A short history of manga

It is impossible not to encounter manga in Japan, although the Japanese themselves rarely use this word in reference to their native comics - they rather use the words comic (コ ミ ッ ク) or comic (コ ミ ッ ク ス) from English, manga is present everywhere. It is read by both students and corporate employees. It is universal, as it touches upon virtually any subject that can also be of interest to traditional literature or film. Where did it come from? When was the word manga first used and what does it basically mean?

Do you want to find out?
Therefore, I invite you to travel back in time, because the origin of the Japanese comic book goes much deeper than most of the Dear Readers might expect.

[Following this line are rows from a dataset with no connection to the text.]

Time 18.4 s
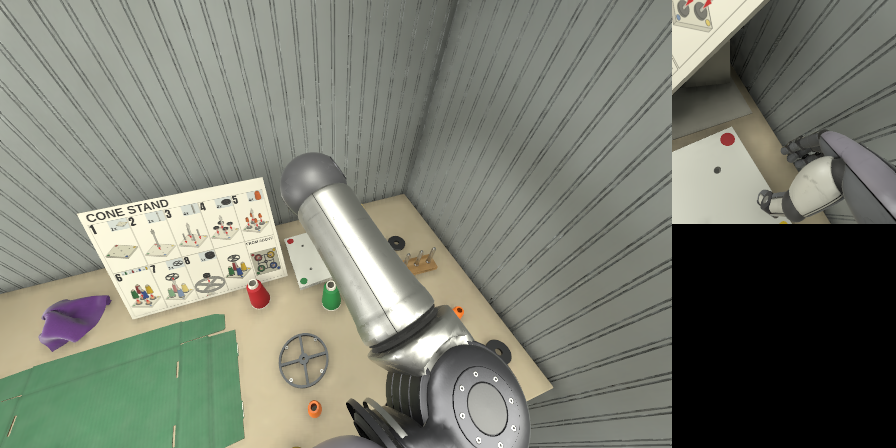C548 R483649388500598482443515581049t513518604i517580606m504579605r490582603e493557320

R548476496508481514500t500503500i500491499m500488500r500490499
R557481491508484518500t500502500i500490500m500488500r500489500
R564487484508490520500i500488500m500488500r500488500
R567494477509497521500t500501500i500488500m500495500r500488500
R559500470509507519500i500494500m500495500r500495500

Let's start our journey from the 8th century, when the emaki-mono scrolls, called emaki for short, were created. They were strips of stuck together paper or silk, even up to several meters in length, wound on two rollers with decorative heads. The width of the coils was usually from 20 to 40 cm. They were read by unrolling from one stick and winding on the other at the same time. Emaki-mono presented a series of images sprinkled with comments and footnotes, and the way of viewing forced the reader to follow the plot consistently from beginning to end without the possibility of skipping a fragment. The scrolls could be read or only watched, which made them understandable even to the illiterate. Hence, they are considered distant ancestors of manga. Although the very construction of the emaka and the passing of images moving in front of the reader's eyes could be more compared to a film strip.

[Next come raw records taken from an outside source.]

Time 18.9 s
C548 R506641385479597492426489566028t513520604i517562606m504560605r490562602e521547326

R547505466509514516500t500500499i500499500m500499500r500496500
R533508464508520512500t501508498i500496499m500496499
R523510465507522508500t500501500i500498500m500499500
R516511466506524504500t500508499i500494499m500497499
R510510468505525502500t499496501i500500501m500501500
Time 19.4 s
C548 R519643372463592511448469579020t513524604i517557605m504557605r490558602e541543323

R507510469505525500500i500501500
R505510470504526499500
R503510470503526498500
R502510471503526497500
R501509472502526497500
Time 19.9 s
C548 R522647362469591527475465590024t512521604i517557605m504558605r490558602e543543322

Katsushika Hokusai (author of the famous woodcut The Great Wave off Kanagawa), because it was him I mean, was the first to use the term manga, which at that time meant humorous images or unstoppable images. He called Hokusai Manga fifteen volumes containing a collection of illustrations of humans, animals and demons. These style images are more reminiscent of Impressionism in terms of capturing the characters in motion than the current manga. However, they certainly arouse interest even today, and they are good to watch.

Let us now move to times much closer to us, because to the period after World War II. Japan under the American occupation absorbs Western news, including comics. Initially, the Polish authors create in a similar style, but everything changes when Osamu Tezuka enters the "scene" of the Japanese comic. This author is considered the father of modern manga. His characters were the first to have characteristic large eyes. Where did the idea for this way of drawing come from? Many people believe that the Japanese compensate for their complexes related to their small eyes in relation to ours. However, the reason is more trivial. Osamu Tezuka was fascinated by the works of Walt Disney and to pay tribute to his favorite creator, he drew characters with eyes as large as saucers. The style was adopted by young authors, because Tezuka was a role model for them and thanks to that big eyes accompany us to this day.